14世紀のモンゴル帝国解体後から、東アジアに近世の国家体制が誕生する17世紀までのシナ海域に、生まれては消えた「海上王国」の歴史。日本でも中国でもない、この「蜃気楼王国」に生きた人々――「日本国王」足利義満、鄭和の南海遠征、王直と倭寇、キリシタン小西行長と朝鮮出兵などをめぐる史料を分析し、海上政権との抗争のなかから、近代につながる近世の「陸の国家」が生まれてくる過程を追う。海からみた新しい世界史。
尖閣諸島や南沙諸島をめぐって緊張が高まるシナ海域。かつてこの海には、〈日本〉でも〈中国〉でもない「蜃気楼の王国」が存在していた――。
世界史的視野とフィールドワークで、東アジア史研究に独自の成果をあげている気鋭の著者が書き下ろす、14-17世紀の海域アジア史。歴史を海から大胆に組み替える意欲作!
■アジアの海に痕跡だけを残して、歴史の舞台から消え去った〈王国〉の300年史!
本書の舞台は、チャイナ・シーズ(China seas)、すなわち東シナ海と南シナ海を中心とする中世の「海」です。堺から瀬戸内海を経て、長崎・平戸、朝鮮半島と中国沿岸部、さらに台湾からフィリピン、ジャカルタにまでいたる海を、あえて出身国でいえば、中国人、日本人、琉球人、ポルトガル人、ヴェトナム人…といった人々が、ジャンク(中国船)やガレオン船で自在に行き交った時代。彼ら「海域王国の住人」は、いかに生き、なぜ消えていったのでしょうか。

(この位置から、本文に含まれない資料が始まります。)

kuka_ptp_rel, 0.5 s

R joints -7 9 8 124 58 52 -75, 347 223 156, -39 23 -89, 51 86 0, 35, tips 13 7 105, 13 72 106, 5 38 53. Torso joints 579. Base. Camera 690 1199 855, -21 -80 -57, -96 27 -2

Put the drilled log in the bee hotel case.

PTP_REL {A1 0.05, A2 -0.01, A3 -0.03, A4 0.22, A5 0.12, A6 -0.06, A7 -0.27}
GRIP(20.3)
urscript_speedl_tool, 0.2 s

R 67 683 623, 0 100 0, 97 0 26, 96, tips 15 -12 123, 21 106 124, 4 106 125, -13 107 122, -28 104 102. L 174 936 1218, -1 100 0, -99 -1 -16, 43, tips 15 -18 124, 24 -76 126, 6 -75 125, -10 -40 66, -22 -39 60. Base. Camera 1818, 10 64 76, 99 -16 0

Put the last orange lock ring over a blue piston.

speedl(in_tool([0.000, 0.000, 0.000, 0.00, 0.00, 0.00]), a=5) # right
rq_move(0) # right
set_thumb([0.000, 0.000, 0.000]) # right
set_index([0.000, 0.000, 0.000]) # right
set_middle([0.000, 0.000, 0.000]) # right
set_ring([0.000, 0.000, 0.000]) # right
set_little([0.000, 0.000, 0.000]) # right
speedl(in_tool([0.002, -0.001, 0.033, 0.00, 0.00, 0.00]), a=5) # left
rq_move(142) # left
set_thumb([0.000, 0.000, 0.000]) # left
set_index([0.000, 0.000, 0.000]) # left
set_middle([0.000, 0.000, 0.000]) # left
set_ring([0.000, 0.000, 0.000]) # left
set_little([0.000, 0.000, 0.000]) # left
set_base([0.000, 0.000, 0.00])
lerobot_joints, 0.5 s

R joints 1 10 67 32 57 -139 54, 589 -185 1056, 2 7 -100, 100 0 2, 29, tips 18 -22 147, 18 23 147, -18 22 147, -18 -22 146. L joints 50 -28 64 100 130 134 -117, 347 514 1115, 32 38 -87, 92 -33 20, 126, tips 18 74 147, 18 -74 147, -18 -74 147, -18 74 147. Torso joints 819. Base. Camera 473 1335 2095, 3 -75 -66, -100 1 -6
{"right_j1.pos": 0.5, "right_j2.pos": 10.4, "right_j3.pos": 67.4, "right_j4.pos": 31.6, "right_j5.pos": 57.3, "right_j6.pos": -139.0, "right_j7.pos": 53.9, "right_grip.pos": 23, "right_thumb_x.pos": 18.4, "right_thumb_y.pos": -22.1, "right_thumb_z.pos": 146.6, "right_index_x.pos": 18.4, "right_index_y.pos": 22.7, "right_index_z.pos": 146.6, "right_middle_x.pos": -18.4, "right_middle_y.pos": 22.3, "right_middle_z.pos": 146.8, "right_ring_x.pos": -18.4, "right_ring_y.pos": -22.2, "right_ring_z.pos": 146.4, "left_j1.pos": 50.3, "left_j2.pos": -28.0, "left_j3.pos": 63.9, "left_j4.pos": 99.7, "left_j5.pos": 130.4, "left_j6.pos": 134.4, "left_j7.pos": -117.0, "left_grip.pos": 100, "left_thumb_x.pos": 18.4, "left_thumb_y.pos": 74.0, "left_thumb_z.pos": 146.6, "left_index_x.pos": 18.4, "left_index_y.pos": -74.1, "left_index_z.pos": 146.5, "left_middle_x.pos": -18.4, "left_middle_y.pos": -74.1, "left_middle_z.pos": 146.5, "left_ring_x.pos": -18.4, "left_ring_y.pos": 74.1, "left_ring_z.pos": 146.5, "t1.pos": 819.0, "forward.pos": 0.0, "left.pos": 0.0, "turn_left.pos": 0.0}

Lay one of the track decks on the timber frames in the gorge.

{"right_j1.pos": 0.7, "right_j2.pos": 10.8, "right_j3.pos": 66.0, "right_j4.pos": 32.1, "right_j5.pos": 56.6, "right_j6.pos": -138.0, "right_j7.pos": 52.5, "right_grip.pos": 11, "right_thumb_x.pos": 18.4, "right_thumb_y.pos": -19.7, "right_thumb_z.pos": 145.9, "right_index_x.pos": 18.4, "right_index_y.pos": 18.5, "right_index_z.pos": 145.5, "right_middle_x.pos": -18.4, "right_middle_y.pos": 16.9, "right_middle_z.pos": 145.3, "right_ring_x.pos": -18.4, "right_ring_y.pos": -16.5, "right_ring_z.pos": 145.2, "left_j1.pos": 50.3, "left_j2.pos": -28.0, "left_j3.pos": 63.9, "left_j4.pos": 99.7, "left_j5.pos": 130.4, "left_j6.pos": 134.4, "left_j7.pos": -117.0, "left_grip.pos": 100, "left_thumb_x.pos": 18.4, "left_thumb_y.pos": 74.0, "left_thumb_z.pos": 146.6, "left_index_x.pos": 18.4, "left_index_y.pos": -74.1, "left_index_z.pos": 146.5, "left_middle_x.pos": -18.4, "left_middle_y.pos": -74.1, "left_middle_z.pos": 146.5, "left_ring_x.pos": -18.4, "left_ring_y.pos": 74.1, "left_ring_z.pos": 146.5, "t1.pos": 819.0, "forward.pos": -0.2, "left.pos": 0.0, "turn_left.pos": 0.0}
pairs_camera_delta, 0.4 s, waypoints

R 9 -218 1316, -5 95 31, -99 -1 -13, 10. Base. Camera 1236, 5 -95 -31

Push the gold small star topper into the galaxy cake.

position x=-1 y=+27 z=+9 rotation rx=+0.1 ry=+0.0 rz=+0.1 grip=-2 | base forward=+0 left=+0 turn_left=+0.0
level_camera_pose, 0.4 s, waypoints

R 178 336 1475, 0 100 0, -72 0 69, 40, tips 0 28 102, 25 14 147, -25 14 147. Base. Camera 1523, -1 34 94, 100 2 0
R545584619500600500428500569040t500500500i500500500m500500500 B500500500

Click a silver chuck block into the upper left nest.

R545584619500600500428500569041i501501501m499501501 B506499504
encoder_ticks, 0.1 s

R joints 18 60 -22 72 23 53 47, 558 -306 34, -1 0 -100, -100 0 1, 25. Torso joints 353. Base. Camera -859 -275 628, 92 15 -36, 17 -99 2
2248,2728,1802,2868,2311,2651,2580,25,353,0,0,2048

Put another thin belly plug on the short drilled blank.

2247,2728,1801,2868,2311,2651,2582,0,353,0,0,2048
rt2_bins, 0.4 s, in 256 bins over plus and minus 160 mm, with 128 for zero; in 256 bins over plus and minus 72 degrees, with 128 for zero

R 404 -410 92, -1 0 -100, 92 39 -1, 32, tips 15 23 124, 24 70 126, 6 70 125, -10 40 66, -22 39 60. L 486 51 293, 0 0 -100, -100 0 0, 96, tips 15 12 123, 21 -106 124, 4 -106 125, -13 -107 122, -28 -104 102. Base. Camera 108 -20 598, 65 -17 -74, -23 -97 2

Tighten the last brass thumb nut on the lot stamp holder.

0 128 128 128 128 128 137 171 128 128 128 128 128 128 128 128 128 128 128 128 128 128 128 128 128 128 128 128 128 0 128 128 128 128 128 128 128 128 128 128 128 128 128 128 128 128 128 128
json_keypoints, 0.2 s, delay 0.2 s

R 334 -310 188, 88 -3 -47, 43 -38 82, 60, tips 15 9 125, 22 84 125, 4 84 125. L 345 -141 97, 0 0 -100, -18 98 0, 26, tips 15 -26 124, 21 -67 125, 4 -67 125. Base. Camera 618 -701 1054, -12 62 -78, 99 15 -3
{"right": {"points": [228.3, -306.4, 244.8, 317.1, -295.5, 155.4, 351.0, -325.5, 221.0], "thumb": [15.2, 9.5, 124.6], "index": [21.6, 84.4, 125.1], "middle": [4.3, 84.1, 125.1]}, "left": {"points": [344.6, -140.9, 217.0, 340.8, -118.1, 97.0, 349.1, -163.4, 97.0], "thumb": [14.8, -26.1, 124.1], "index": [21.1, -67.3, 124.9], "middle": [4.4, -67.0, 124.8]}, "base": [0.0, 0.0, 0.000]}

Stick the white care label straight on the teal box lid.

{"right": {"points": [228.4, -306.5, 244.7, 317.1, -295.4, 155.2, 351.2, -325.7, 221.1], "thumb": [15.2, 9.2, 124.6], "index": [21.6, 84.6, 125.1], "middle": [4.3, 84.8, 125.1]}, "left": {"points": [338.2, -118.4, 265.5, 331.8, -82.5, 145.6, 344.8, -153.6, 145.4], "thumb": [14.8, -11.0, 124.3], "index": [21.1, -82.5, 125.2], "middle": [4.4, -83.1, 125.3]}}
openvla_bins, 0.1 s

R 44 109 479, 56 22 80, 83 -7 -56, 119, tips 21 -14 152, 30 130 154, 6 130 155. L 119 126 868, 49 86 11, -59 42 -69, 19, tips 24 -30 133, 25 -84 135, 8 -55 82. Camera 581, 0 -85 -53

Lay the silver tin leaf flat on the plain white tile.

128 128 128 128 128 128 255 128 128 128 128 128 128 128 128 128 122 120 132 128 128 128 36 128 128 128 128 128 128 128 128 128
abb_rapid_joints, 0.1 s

■日本国王・源義満とは誰か? 「海上政権」を夢みて闘った英雄たちの列伝。
歴史学の主流では、長く「英雄史観」は否定されてきました。しかし、本書ではあえて、未来へのヴィジョンを持ち、周囲を動かしてきた人物=英雄を取り上げます。明朝皇帝と巧みに交渉した足利義満、南海遠征を率いた宦官の鄭和、「倭寇の頭目」と呼ばれた王直、キリシタン大名・小西行長、清朝やオランダと戦った国姓爺こと鄭成功――。海の歴史を動かしてきた彼ら「英雄」を歴史学として客観的に分析する方法を提起し、その数奇なドラマを描きます。
■アジアの近世は海から始まった。〈世界史〉と〈国家〉をシナ海域から見直す!
しかし本書は、シナ海域という限られたエリアのローカルな歴史書ではありません。チンギス=ハンに始まるモンゴル帝国を契機に生まれた〈蜃気楼王国〉。この「海の政権」との長い抗争を経て、東アジアの陸地に生まれた近世国家が互いに交わした黙契とは。ヨーロッパ近代国家との比較も交えて、新たな「海から見た世界史」を提唱します。